Answer
$-\sqrt2$
Work Step by Step
RECALL:
$\sin{s} = y
\\\cos{s} = x
\\\tan{s} = \frac{y}{x}
\\\cot{s} = \frac{x}{y}
\\\sec{s} = \frac{1}{x}
\\\csc{s}=\frac{1}{y}$
(refer to Figure 11 , page 111 of the textbook)
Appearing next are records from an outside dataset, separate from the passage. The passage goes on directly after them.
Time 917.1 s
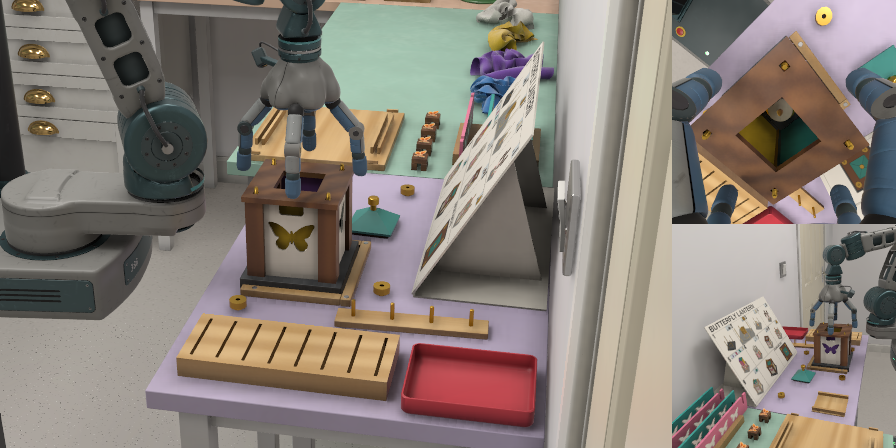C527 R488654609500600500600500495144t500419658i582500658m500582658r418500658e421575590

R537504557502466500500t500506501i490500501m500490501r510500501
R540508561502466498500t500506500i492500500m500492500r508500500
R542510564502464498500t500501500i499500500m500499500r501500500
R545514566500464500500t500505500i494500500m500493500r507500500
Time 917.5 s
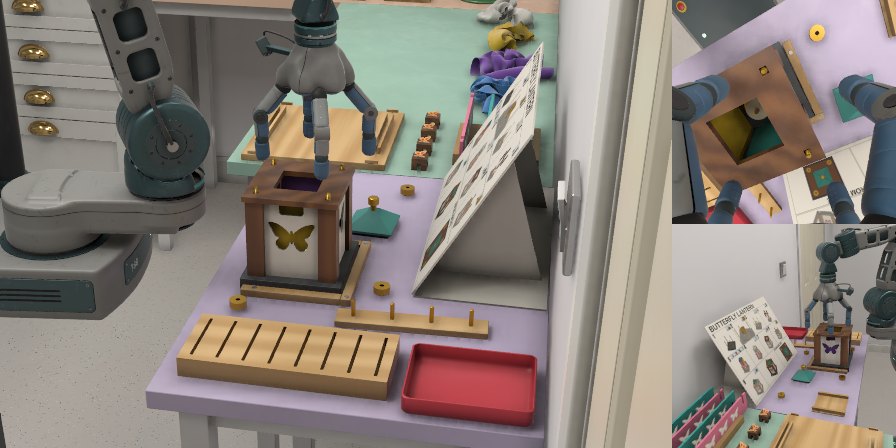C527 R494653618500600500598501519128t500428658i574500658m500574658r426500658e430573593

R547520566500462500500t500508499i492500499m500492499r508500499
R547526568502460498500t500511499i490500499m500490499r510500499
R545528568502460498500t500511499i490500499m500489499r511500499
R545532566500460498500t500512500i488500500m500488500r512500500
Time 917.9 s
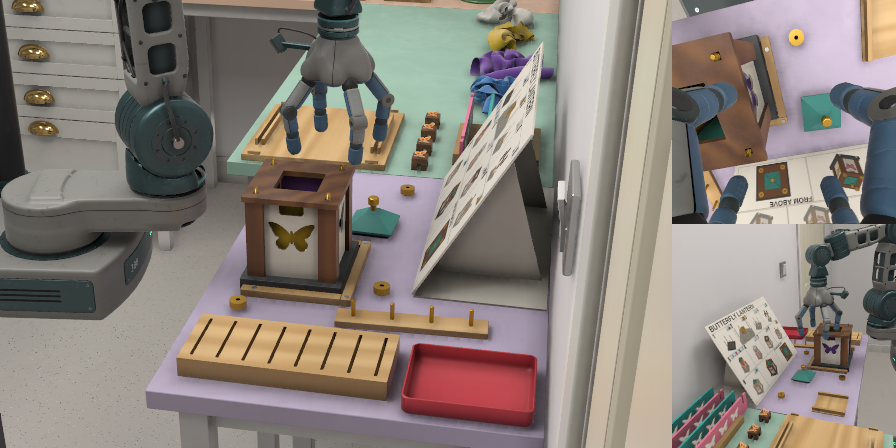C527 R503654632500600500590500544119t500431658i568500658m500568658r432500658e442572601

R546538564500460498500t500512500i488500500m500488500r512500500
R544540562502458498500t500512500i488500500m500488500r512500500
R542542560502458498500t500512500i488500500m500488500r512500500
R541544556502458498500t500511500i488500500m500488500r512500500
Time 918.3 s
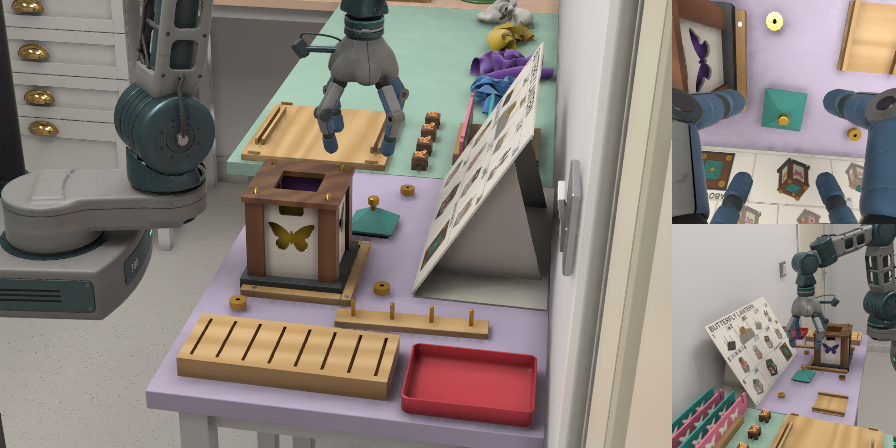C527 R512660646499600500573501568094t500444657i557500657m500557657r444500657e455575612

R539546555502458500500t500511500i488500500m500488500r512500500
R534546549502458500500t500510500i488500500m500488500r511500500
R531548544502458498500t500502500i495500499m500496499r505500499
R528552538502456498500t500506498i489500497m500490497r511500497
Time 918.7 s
The angle $\frac{5\pi}{4}$ intersects the unit circle at the point $(-\frac{\sqrt2}{2}, -\frac{\sqrt2}{2})$.
This point has:
$x= -\frac{\sqrt2}{2}$
$y=-\frac{\sqrt2}{2}$
Thus,
$\sec{\frac{5\pi}{4}}
\\= \frac{1}{x}
\\=\frac{1}{-\frac{\sqrt2}{2}}
\\=1 \cdot -\frac{2}{\sqrt2}
\\=-\frac{2}{\sqrt2}$
Rationalize the denominator by multiplying $\sqrt2$ to both the numerator and the denominator to obtain:
$=-\frac{2}{\sqrt2} \cdot \frac{\sqrt2}{\sqrt2}
\\=-\frac{2\sqrt2}{2}
\\=-\sqrt2
$